I recognize that you are probably intentionally harkening back to the atelier system in some fashion where apprentices went to work for a master with the hope of obtaining some of the master’s mojo; however this isn’t quattrocento any more, this isn’t even the Beaux Arts, the accent of civilization is now upon the empowered individual, the artist/craftsman/entrepreneur being the paragon of this model. It is important that your system have room to encourage and develop the individual genius and talent of your assistants in much the way Ghirlandaio and Bertoldo di Giovanni did for their more famous assistants. There is a kind of social contract involved here between master and assistant, and that social contract gets updated every generation. Don’t revert to the retro.
You are demanding extremely high levels of commitment and devotion from your assistants, allow enough room in your Code to recognize, develop, and reward their contributions, talent and genius. And, I don’t just mean monetarily. [don’t become Microsoft] You’re probably doing the right sorts of things already [or you’re burning your assistants out very quickly] just don’t hog the creds, and leave plenty of room for their contributions. It’s no longer just about the guru.
Which brings us to James Brown
James Brown was a genius and the original “hardest working man in show business”. He also burned out a lot of talent in his career, and treated many others rather badly at times. You can argue that with JB that it may have been worth it somehow. I could also argue that his methods may not have been necessary. There are other ways to do things, just because JB couldn’t find them doesn’t mean you should feel you have permission to blindly emulate him. I also have it on the authority of bassist Christian McBride that JB gave up on fining his company members eventually, he would just cuss them out [because, despite his genius and persistence, he lacked a certain emotional self-restraint].

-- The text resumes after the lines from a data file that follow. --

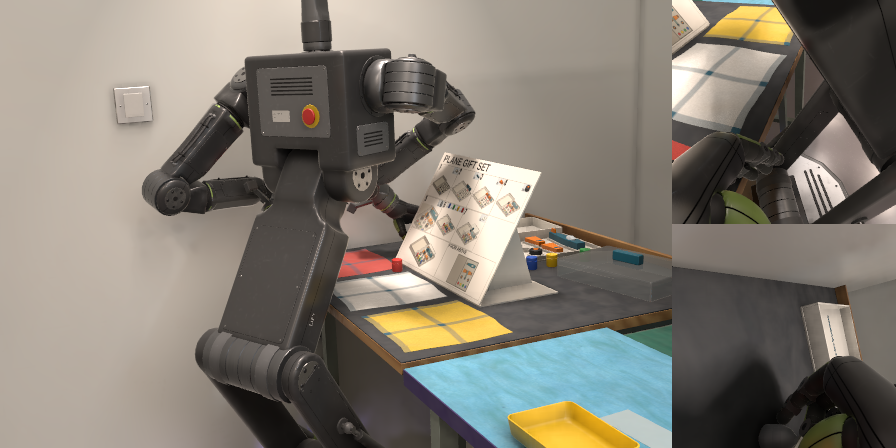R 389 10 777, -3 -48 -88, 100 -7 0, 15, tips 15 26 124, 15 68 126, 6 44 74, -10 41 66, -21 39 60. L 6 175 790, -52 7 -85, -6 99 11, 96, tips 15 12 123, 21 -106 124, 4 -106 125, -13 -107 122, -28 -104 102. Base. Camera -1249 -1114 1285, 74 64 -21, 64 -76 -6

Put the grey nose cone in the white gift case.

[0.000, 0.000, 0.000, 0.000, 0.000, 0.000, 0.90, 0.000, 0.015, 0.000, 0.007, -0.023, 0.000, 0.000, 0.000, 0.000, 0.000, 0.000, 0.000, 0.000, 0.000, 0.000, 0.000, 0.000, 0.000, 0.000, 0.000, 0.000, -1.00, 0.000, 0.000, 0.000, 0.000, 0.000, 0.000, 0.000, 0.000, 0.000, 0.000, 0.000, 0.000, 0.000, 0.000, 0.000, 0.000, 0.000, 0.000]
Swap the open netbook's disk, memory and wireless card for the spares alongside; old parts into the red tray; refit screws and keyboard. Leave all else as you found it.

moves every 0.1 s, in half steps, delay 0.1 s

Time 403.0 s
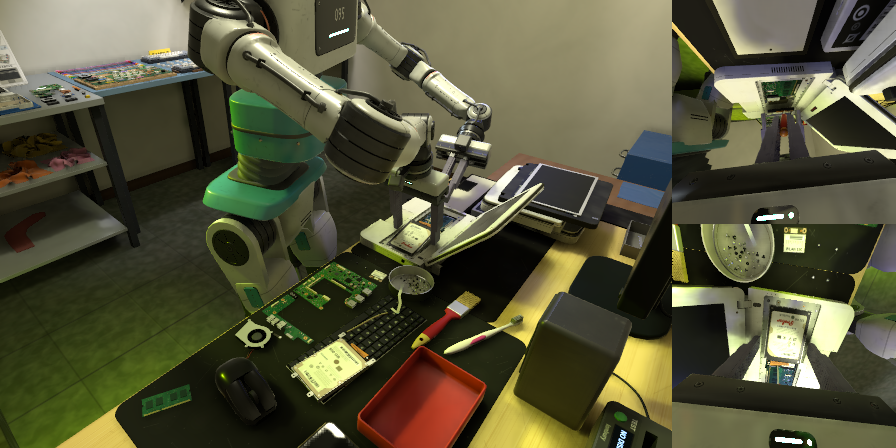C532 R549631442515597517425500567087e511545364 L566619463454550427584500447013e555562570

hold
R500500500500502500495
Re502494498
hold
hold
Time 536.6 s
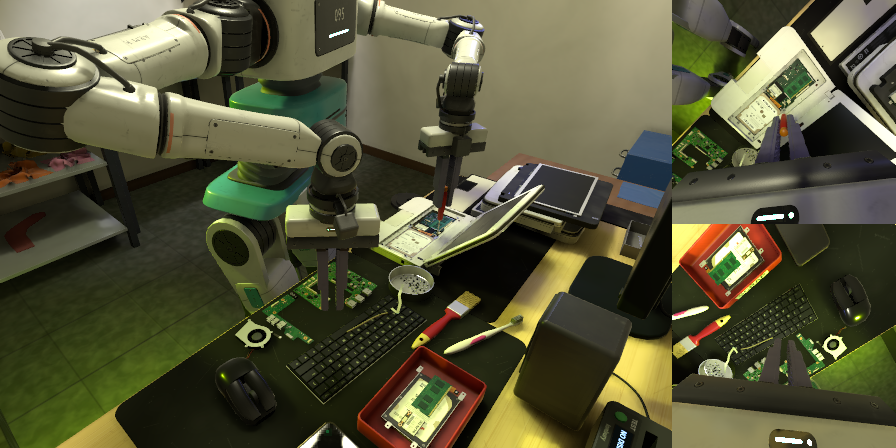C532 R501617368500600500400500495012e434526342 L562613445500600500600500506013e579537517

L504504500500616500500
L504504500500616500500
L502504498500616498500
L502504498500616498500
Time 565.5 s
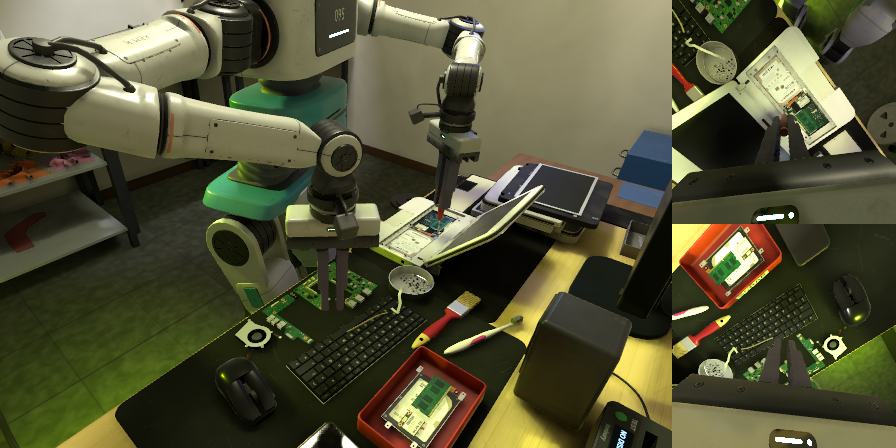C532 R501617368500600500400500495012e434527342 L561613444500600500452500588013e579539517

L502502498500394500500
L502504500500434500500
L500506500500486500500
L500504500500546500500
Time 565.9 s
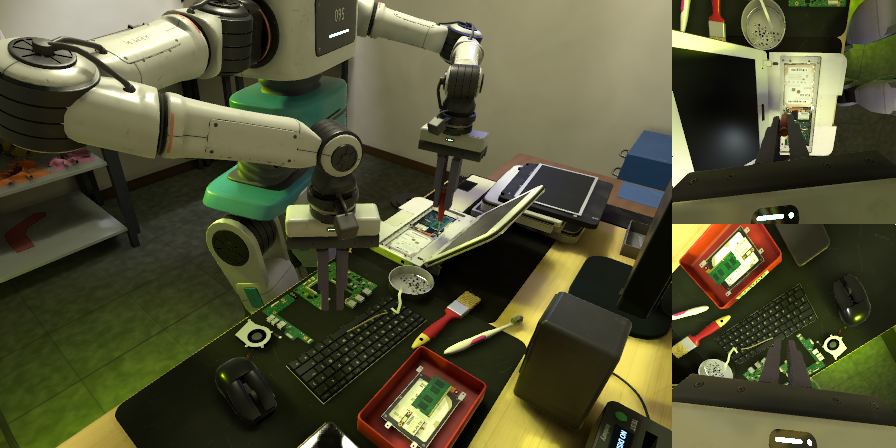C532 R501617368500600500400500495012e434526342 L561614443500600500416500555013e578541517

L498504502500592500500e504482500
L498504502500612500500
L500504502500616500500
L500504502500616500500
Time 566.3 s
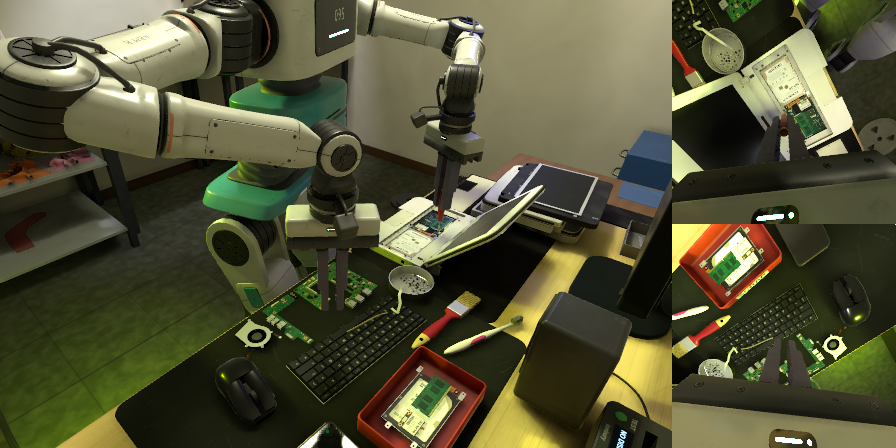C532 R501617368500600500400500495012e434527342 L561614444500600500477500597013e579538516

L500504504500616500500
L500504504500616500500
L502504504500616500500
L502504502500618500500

There is a fine distinction between the discipline of devotion, and rigidity. submission and control. One polarity is spiritual, the other is not. The line is crossed when all spiritual activity is prescribed and enforced by coercive culture [every culture is more or less coercive by the way]. Piety then becomes the means of social control. As in the example you picked, the praying man’s piety, enforced upon him by his own culture, he enforces upon those surrounding him, it’s just double the irony. [The triple irony is that the man is about to get up from prayer and immediately engage in illicit activity that will in effect rob from designers, artists and artisans in one part of the world and subsidize sweatshops, knock off artists, and organized crime syndicates in another. Kind of reframes the notion of the sacralizing of the urban terrain doesn’t it?]This isn’t the 1950’s, this isn’t the 1960’s, this isn’t even the’70’s. If you think in the 21st century the way to do it is to emulate somebody born in 1933, think again. Humanity is moving away from systems that rely on undercurrent of fear or coercion. Fines, or the fear of fines do work [how legal or ethical they may be is another issue]. Perceiving the need for exponentially increasing penalties indicates a serious deficiency in your employee management system. Your system has lost touch with reality here, and is being generated by some intellectual notion-or-other – punishment does not fit the crime – The Mikado was what 1885? $5120 for leaving the lights on? Try that with ME and see what happens.
Humans need some slack – doubling of fines every time? – that’s wack!
My apologies if I come across overly harsh, I try not to be insulting, just unsparing. I name things as I perceive them. I see a situation, it decomposes in front of my eyes, and everything I know tries to come out the end of my fingers at once. What I write may read like hysteria, but it actually takes 8+ hours to get it out right and still hold the edge I want.
I don’t waste my time on people I don’t think are worth it.